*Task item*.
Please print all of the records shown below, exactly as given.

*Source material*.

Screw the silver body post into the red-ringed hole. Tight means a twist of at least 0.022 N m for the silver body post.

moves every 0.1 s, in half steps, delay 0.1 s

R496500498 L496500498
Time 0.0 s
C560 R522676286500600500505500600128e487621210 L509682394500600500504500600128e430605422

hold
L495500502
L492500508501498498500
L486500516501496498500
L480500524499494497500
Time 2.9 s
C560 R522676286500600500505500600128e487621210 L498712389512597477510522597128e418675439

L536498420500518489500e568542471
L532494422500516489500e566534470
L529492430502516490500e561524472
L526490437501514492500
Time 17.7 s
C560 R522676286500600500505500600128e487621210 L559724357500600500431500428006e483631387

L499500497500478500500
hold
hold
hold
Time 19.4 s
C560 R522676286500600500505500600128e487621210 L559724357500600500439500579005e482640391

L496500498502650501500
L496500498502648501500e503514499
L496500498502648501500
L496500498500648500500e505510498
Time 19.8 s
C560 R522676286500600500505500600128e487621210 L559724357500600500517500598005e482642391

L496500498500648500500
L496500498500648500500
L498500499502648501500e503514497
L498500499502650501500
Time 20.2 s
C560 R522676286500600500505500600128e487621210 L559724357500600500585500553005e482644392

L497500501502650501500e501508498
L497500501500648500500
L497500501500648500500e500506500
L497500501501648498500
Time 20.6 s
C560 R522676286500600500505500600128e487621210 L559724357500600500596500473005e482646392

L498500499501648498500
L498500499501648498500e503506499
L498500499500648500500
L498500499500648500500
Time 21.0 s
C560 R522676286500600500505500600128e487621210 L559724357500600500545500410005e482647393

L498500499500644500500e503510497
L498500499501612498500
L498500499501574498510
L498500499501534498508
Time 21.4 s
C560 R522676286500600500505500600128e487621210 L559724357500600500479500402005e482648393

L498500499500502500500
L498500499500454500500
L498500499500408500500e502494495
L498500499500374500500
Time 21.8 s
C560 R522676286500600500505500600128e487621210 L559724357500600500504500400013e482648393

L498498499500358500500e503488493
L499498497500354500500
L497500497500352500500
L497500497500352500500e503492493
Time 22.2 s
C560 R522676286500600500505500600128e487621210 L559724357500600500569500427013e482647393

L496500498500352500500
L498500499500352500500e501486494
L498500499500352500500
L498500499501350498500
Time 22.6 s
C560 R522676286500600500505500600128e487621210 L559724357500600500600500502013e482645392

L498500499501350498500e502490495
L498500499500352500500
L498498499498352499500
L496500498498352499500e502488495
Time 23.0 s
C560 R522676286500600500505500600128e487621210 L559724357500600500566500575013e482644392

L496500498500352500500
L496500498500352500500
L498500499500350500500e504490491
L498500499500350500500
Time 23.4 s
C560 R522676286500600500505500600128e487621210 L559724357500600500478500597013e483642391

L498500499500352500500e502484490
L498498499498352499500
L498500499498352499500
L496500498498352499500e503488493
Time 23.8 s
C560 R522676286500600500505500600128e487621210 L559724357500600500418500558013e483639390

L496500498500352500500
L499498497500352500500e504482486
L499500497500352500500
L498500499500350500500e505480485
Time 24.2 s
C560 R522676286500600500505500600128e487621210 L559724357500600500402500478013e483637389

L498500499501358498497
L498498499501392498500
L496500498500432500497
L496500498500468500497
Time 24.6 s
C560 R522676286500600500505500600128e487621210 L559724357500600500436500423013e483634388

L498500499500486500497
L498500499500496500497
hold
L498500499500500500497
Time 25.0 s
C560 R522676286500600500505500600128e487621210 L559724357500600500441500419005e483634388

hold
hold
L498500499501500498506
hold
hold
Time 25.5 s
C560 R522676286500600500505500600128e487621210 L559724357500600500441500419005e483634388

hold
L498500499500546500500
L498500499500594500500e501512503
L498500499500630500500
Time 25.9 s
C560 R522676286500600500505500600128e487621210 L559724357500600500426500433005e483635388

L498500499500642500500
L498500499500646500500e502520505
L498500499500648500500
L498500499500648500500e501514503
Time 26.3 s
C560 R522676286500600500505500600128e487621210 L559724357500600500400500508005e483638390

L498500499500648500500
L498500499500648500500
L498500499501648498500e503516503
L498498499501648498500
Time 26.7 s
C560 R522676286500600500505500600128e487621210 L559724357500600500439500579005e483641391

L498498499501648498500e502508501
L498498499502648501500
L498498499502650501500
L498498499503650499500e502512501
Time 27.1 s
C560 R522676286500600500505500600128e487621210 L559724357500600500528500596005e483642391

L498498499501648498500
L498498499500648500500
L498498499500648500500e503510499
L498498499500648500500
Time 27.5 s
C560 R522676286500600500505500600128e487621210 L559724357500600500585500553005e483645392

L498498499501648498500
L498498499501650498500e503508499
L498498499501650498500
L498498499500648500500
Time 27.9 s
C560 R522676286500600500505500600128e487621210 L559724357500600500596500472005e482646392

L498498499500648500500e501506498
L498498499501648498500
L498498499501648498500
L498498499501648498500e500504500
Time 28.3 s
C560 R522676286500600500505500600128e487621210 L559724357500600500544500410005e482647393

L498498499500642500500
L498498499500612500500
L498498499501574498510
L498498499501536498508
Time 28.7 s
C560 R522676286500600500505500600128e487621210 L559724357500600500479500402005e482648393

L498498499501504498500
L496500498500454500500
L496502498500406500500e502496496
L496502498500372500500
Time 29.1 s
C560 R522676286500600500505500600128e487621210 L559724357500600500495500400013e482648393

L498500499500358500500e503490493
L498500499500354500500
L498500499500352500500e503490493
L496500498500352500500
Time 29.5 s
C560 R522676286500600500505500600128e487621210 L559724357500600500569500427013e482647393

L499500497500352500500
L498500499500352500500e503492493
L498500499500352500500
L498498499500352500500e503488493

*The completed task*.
Screw the silver body post into the red-ringed hole. Tight means a twist of at least 0.022 N m for the silver body post.

moves every 0.1 s, in half steps, delay 0.1 s

R496500498 L496500498
Time 0.0 s
C560 R522676286500600500505500600128e487621210 L509682394500600500504500600128e430605422

hold
L495500502
L492500508501498498500
L486500516501496498500
L480500524499494497500
Time 2.9 s
C560 R522676286500600500505500600128e487621210 L498712389512597477510522597128e418675439

L536498420500518489500e568542471
L532494422500516489500e566534470
L529492430502516490500e561524472
L526490437501514492500
Time 17.7 s
C560 R522676286500600500505500600128e487621210 L559724357500600500431500428006e483631387

L499500497500478500500
hold
hold
hold
Time 19.4 s
C560 R522676286500600500505500600128e487621210 L559724357500600500439500579005e482640391

L496500498502650501500
L496500498502648501500e503514499
L496500498502648501500
L496500498500648500500e505510498
Time 19.8 s
C560 R522676286500600500505500600128e487621210 L559724357500600500517500598005e482642391

L496500498500648500500
L496500498500648500500
L498500499502648501500e503514497
L498500499502650501500
Time 20.2 s
C560 R522676286500600500505500600128e487621210 L559724357500600500585500553005e482644392

L497500501502650501500e501508498
L497500501500648500500
L497500501500648500500e500506500
L497500501501648498500
Time 20.6 s
C560 R522676286500600500505500600128e487621210 L559724357500600500596500473005e482646392

L498500499501648498500
L498500499501648498500e503506499
L498500499500648500500
L498500499500648500500
Time 21.0 s
C560 R522676286500600500505500600128e487621210 L559724357500600500545500410005e482647393

L498500499500644500500e503510497
L498500499501612498500
L498500499501574498510
L498500499501534498508
Time 21.4 s
C560 R522676286500600500505500600128e487621210 L559724357500600500479500402005e482648393

L498500499500502500500
L498500499500454500500
L498500499500408500500e502494495
L498500499500374500500
Time 21.8 s
C560 R522676286500600500505500600128e487621210 L559724357500600500504500400013e482648393

L498498499500358500500e503488493
L499498497500354500500
L497500497500352500500
L497500497500352500500e503492493
Time 22.2 s
C560 R522676286500600500505500600128e487621210 L559724357500600500569500427013e482647393

L496500498500352500500
L498500499500352500500e501486494
L498500499500352500500
L498500499501350498500
Time 22.6 s
C560 R522676286500600500505500600128e487621210 L559724357500600500600500502013e482645392

L498500499501350498500e502490495
L498500499500352500500
L498498499498352499500
L496500498498352499500e502488495
Time 23.0 s
C560 R522676286500600500505500600128e487621210 L559724357500600500566500575013e482644392

L496500498500352500500
L496500498500352500500
L498500499500350500500e504490491
L498500499500350500500
Time 23.4 s
C560 R522676286500600500505500600128e487621210 L559724357500600500478500597013e483642391

L498500499500352500500e502484490
L498498499498352499500
L498500499498352499500
L496500498498352499500e503488493
Time 23.8 s
C560 R522676286500600500505500600128e487621210 L559724357500600500418500558013e483639390

L496500498500352500500
L499498497500352500500e504482486
L499500497500352500500
L498500499500350500500e505480485
Time 24.2 s
C560 R522676286500600500505500600128e487621210 L559724357500600500402500478013e483637389

L498500499501358498497
L498498499501392498500
L496500498500432500497
L496500498500468500497
Time 24.6 s
C560 R522676286500600500505500600128e487621210 L559724357500600500436500423013e483634388

L498500499500486500497
L498500499500496500497
hold
L498500499500500500497
Time 25.0 s
C560 R522676286500600500505500600128e487621210 L559724357500600500441500419005e483634388

hold
hold
L498500499501500498506
hold
hold
Time 25.5 s
C560 R522676286500600500505500600128e487621210 L559724357500600500441500419005e483634388

hold
L498500499500546500500
L498500499500594500500e501512503
L498500499500630500500
Time 25.9 s
C560 R522676286500600500505500600128e487621210 L559724357500600500426500433005e483635388

L498500499500642500500
L498500499500646500500e502520505
L498500499500648500500
L498500499500648500500e501514503
Time 26.3 s
C560 R522676286500600500505500600128e487621210 L559724357500600500400500508005e483638390

L498500499500648500500
L498500499500648500500
L498500499501648498500e503516503
L498498499501648498500
Time 26.7 s
C560 R522676286500600500505500600128e487621210 L559724357500600500439500579005e483641391

L498498499501648498500e502508501
L498498499502648501500
L498498499502650501500
L498498499503650499500e502512501
Time 27.1 s
C560 R522676286500600500505500600128e487621210 L559724357500600500528500596005e483642391

L498498499501648498500
L498498499500648500500
L498498499500648500500e503510499
L498498499500648500500
Time 27.5 s
C560 R522676286500600500505500600128e487621210 L559724357500600500585500553005e483645392

L498498499501648498500
L498498499501650498500e503508499
L498498499501650498500
L498498499500648500500
Time 27.9 s
C560 R522676286500600500505500600128e487621210 L559724357500600500596500472005e482646392

L498498499500648500500e501506498
L498498499501648498500
L498498499501648498500
L498498499501648498500e500504500
Time 28.3 s
C560 R522676286500600500505500600128e487621210 L559724357500600500544500410005e482647393

L498498499500642500500
L498498499500612500500
L498498499501574498510
L498498499501536498508
Time 28.7 s
C560 R522676286500600500505500600128e487621210 L559724357500600500479500402005e482648393

L498498499501504498500
L496500498500454500500
L496502498500406500500e502496496
L496502498500372500500
Time 29.1 s
C560 R522676286500600500505500600128e487621210 L559724357500600500495500400013e482648393

L498500499500358500500e503490493
L498500499500354500500
L498500499500352500500e503490493
L496500498500352500500
Time 29.5 s
C560 R522676286500600500505500600128e487621210 L559724357500600500569500427013e482647393

L499500497500352500500
L498500499500352500500e503492493
L498500499500352500500
L498498499500352500500e503488493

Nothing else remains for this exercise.